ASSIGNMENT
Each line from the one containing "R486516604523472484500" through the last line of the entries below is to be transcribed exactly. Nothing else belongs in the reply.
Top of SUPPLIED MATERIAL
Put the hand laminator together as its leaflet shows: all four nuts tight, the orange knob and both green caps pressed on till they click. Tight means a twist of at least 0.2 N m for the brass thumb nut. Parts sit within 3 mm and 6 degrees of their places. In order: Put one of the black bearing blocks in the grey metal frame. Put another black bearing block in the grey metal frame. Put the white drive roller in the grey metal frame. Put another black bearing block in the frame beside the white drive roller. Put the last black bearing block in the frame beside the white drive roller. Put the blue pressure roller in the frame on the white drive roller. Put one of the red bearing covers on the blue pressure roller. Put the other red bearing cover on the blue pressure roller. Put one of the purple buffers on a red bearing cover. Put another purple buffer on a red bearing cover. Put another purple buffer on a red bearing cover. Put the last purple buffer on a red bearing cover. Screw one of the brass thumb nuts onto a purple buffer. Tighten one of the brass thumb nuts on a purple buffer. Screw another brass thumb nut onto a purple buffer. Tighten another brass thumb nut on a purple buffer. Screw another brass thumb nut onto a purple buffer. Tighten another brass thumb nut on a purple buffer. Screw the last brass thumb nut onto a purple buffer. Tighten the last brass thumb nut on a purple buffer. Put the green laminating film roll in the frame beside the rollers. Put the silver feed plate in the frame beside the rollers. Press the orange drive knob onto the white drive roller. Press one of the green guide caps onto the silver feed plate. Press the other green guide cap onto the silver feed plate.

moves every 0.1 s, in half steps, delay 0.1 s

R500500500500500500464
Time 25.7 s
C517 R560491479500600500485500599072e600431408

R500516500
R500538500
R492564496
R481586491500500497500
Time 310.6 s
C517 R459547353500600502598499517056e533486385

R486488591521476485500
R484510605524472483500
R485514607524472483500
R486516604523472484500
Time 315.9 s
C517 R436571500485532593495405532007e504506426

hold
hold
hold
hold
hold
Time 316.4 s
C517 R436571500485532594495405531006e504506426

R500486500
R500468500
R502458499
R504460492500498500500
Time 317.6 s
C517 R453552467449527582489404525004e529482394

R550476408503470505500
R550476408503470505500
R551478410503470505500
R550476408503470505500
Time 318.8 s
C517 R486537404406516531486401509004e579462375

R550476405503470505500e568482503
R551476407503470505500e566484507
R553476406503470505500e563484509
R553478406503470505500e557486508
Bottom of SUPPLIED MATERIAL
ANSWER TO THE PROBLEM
R486516604523472484500
Time 315.9 s
C517 R436571500485532593495405532007e504506426

hold
hold
hold
hold
hold
Time 316.4 s
C517 R436571500485532594495405531006e504506426

R500486500
R500468500
R502458499
R504460492500498500500
Time 317.6 s
C517 R453552467449527582489404525004e529482394

R550476408503470505500
R550476408503470505500
R551478410503470505500
R550476408503470505500
Time 318.8 s
C517 R486537404406516531486401509004e579462375

R550476405503470505500e568482503
R551476407503470505500e566484507
R553476406503470505500e563484509
R553478406503470505500e557486508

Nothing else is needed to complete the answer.